Regulating the local electron density and adsorption energy of COF-based single copper sites for highly efficient Fenton-like photo-oxidation

Abstract

Highly efficient single-atom catalysts (SACs) hold great potential for promoting peroxymonosulfate (PMS) activation to facilitate organic pollutant degradation but precisely regulating and enhancing their catalytic efficiency remains a challenge. Here, single Cu atom catalysts anchored on a series of ketoenamine-based covalent organic frameworks (COFs) were developed as PMS activators via a facile dielectric barrier discharge (DBD) plasma and wet chemical method. Based on the systematic engineering of photoelectric structures at the molecular level, the charge distribution was precisely regulated by introducing different functional groups (Cu@TpPa-X, where X= -(CH₃)₂, -H, -CN). Among the obtained materials, Cu@TpPa-(CH₃)₂ possesses the best photocatalytic capability, and the mineralization (90%) of carbamazepine (CBZ) and the reaction rate constant (0.322 min⁻¹) are comparable to those of the most advanced photocatalysts.
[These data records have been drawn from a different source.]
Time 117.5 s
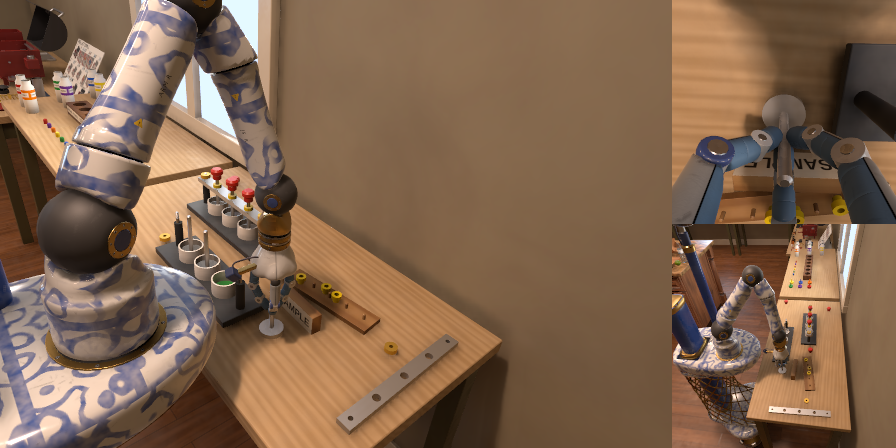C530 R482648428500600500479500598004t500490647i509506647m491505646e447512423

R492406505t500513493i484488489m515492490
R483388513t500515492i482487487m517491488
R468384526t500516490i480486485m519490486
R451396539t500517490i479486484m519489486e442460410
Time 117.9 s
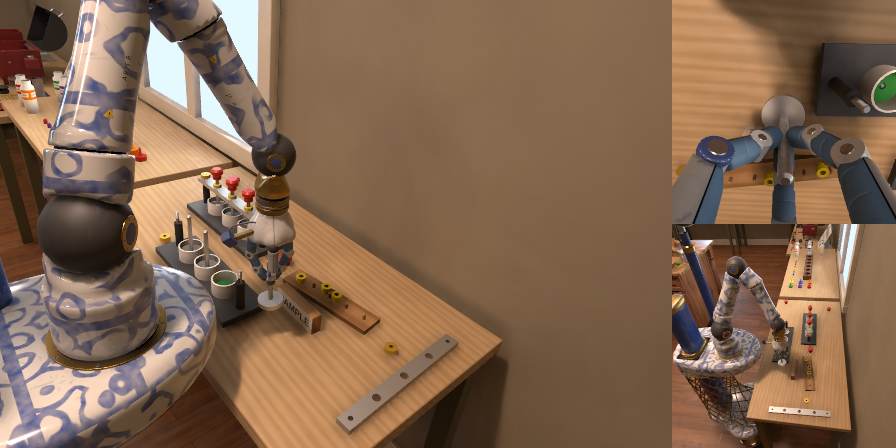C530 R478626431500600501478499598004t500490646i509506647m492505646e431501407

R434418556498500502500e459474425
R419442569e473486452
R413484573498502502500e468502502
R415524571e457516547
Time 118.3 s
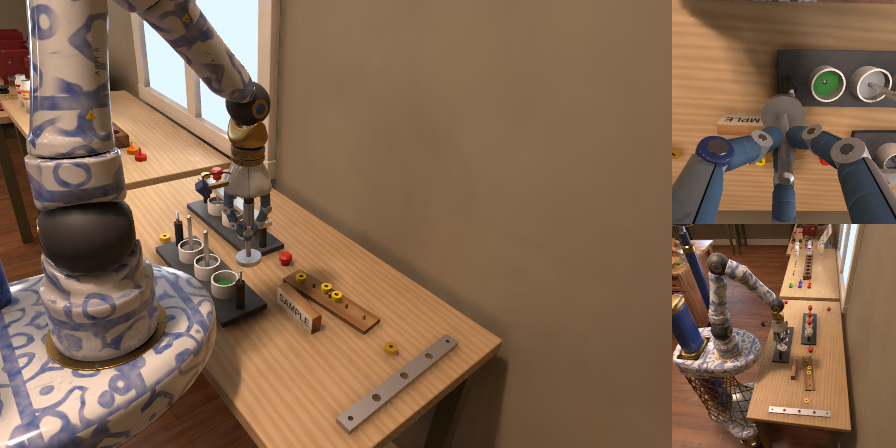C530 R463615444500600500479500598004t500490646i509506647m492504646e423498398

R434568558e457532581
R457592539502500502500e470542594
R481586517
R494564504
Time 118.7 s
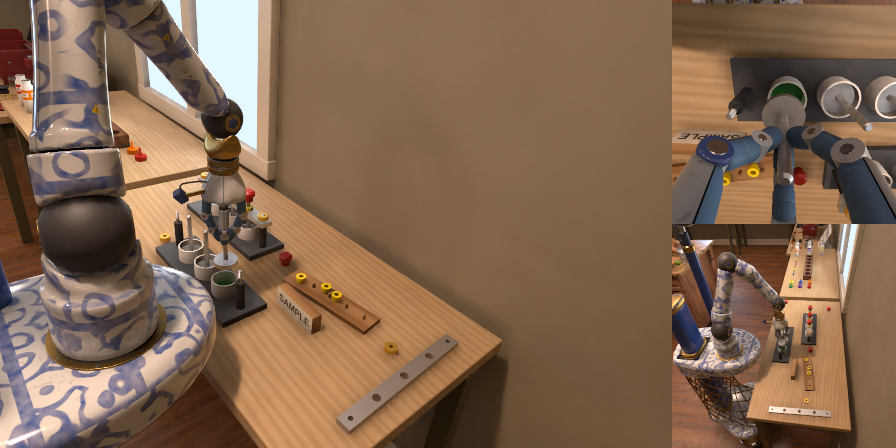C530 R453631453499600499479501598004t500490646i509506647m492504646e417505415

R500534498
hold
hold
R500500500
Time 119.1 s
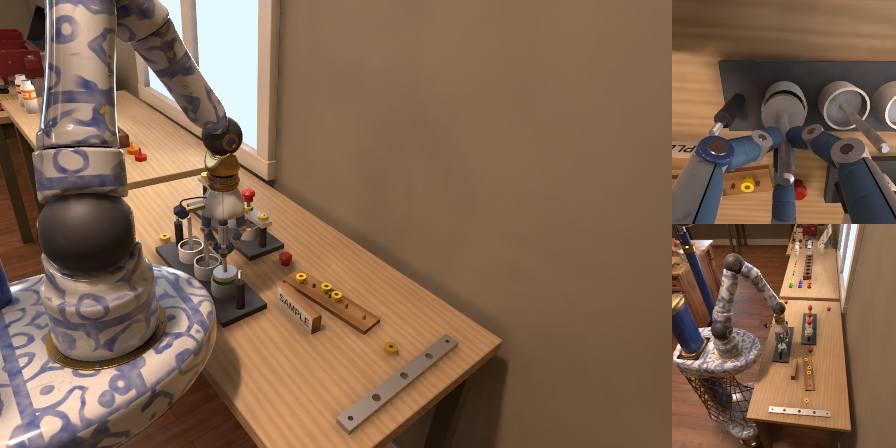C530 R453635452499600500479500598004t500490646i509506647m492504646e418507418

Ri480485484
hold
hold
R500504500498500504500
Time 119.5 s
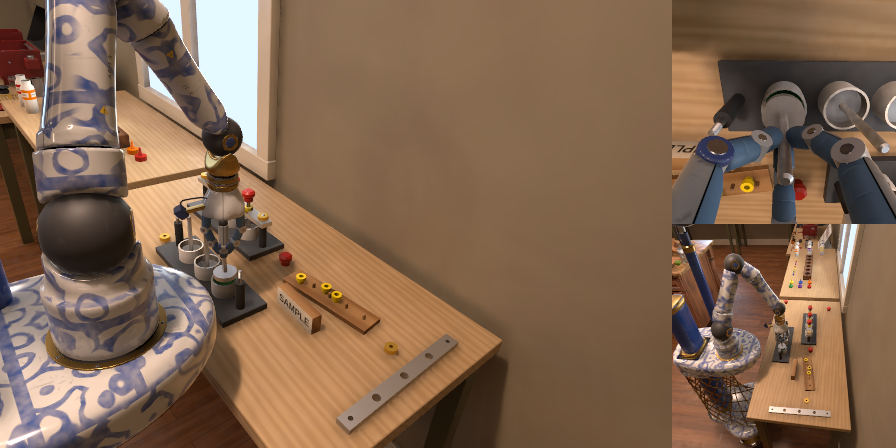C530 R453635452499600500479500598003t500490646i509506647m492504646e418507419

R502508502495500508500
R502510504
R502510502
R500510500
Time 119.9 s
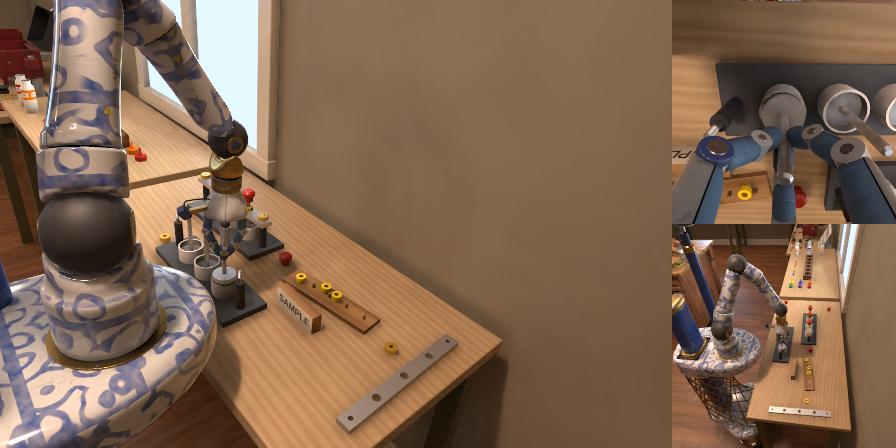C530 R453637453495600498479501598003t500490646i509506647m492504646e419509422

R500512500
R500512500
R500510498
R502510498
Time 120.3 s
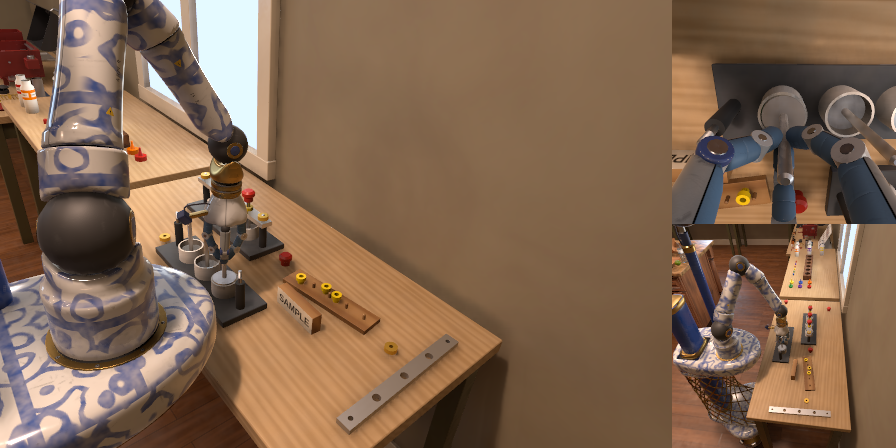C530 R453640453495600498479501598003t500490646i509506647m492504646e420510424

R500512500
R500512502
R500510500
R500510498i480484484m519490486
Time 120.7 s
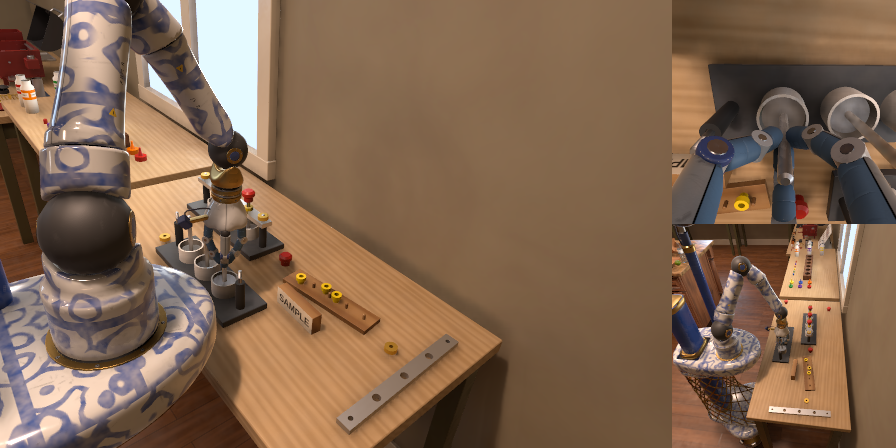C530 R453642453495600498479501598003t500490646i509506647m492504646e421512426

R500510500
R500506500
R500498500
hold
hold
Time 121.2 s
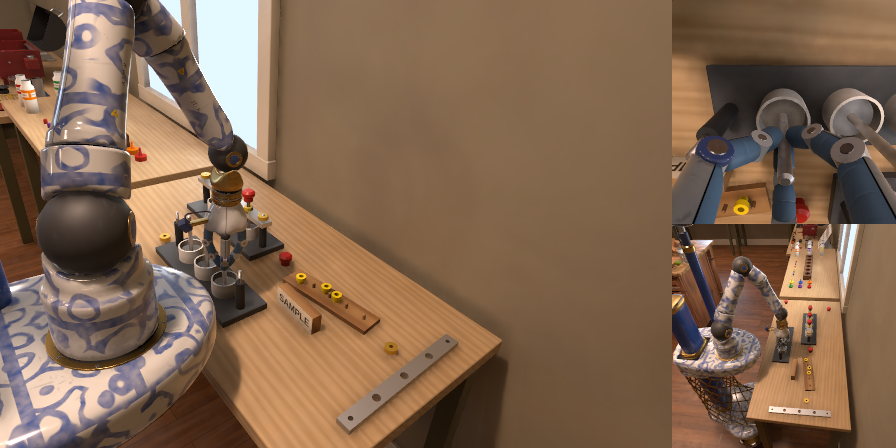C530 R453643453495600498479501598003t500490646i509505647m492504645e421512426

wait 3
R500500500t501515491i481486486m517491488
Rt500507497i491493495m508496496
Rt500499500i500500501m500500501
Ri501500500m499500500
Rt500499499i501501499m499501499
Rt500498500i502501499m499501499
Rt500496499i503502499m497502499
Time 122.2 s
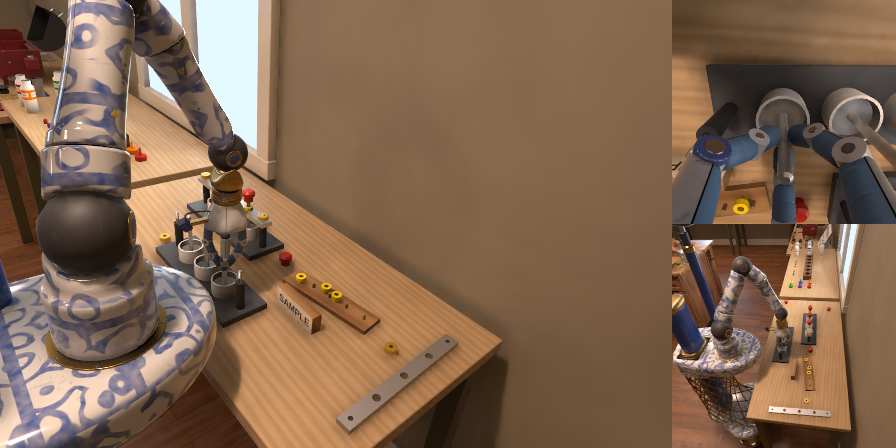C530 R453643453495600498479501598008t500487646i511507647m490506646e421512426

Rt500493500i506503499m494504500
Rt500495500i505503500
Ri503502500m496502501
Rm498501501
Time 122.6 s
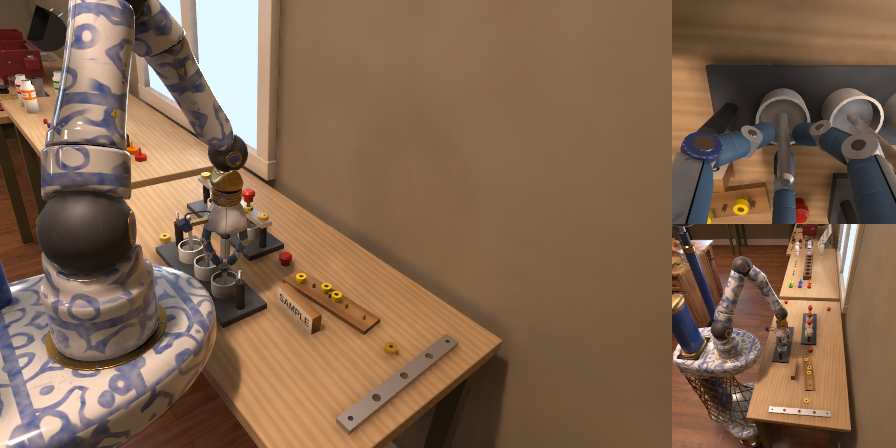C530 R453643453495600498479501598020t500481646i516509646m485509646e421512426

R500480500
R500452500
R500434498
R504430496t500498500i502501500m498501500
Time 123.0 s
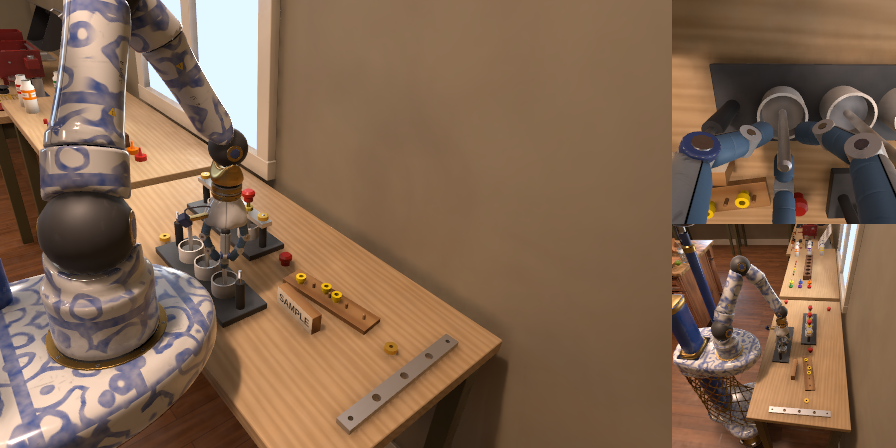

Experiments and calculations demonstrate that the introduction of individual metal atoms increases the electron density at the active centre, and electron-donating groups accelerate the transfer of photogenerated carriers and improve the PMS adsorption to the material, which significantly improves the overall oxidation and mineralization kinetics. This work pioneers a novel approach for tailoring high-efficiency COF-based SACs, thus broadening their potential applications in photocatalysis.